RNA extraction using the 'home-made' Trizol substitute
Prepare the components for the home-made Trizol substitute. 
Mix the components and stir at room temperature until completely dissolved (30-60 minutes).
Do not heat the solution.
Store at 4 °C in a glass bottle protected from light.
Add 5 volumes of the home-made Trizol substitute to the sample.
When working in 1.5 mL tubes, for practical reasons, the minimal and maximal volume of the sample is 30 and 200 µl, respectively.

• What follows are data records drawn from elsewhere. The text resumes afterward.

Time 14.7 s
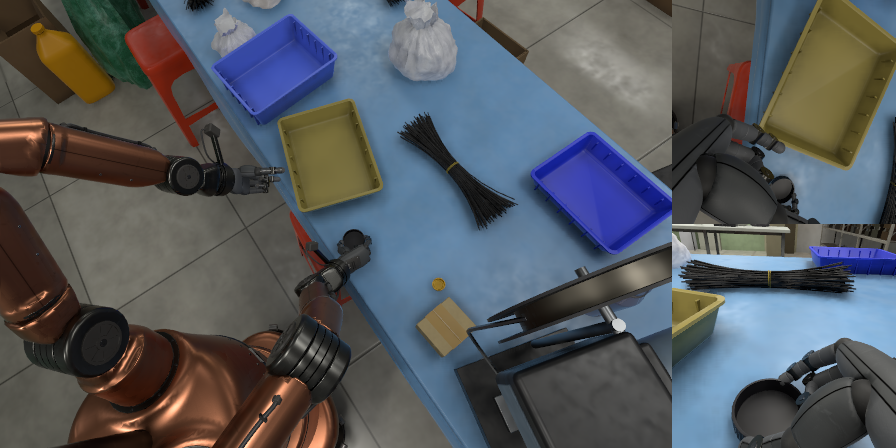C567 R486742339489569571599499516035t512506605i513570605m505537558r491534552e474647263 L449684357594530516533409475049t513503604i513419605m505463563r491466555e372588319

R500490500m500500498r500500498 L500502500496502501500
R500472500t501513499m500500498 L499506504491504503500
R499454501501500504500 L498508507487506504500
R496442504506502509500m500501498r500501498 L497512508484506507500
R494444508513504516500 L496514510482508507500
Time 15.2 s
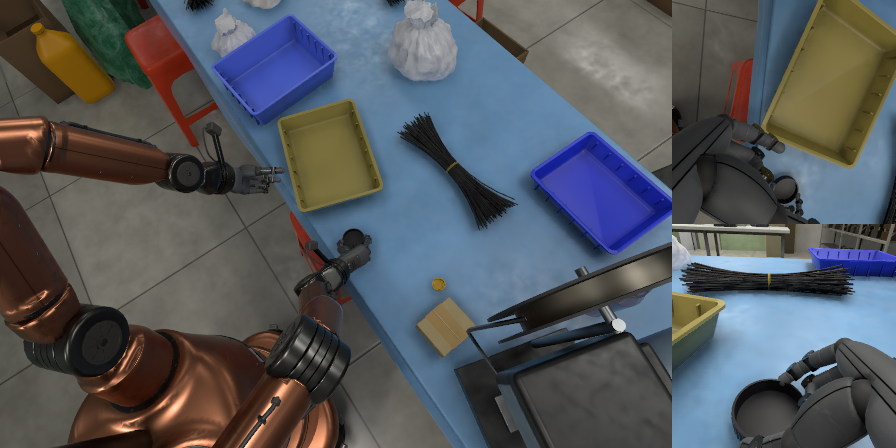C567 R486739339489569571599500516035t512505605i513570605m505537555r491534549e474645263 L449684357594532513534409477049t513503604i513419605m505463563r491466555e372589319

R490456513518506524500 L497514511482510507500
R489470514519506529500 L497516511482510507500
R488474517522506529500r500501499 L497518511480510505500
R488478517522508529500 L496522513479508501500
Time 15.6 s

Vortex vigorously for 10-30 seconds (depending on the viscosity and protein and nucleic acid concentration of the sample).
Incubate at room temperature for 5 minutes.
Add 1 volume of chloroform (relative to the original volume of the sample).
Mix vigorously 10-20 times by inverting the tube.
Do not vortex to avoid breaking DNA.
Incubate at room temperature for 5 minutes.
Spin for 10-15 minutes at >12,000 g and 4 °C (depending on the viscosity and protein and nucleic acid concentration of the sample).
Transfer the upper aqueous phase into a new tube.
Avoid the white DNA precipitate at the interphase.
If the sample volume was 100 µl, the aqueous phase should be ~450 µl.
Add 1.1 volumes of isopropanol (relative to the volume of the aqueous phase).
If low RNA content is expected in the sample, prior to isopropanol, add >10 µg of glycogen to facilitate precipitating nucleic acids and spotting the pellet.
Recommended final concentration of glycogen is ~50–150 µg/ml.
Mix well by inverting the tube.
Incubate 30-60 minutes at 4 °C or at room temperature.
Spin for 30-45 minutes at >12,000 g and 4 °C.
Discard the supernatant.
Add 1 volume of 70% (aq.) ethanol (relative to the volume of the aqueous phase).
Mix gently.
Ensure that the pellet is submerged in the solution and not sticking to the tube wall.
Incubate 10 minutes at room temperature.
Spin for 10 minutes at >12,000 g and 4 °C.
Discard the supernatant.
Let the pellet dry at room temperature, so that no traces of 70% ethanol remain.
Drying under vacuum is not recommended because of overdrying that makes it harder to dissolve the pellet.
Completely dissolve the pellet in RNase-free water.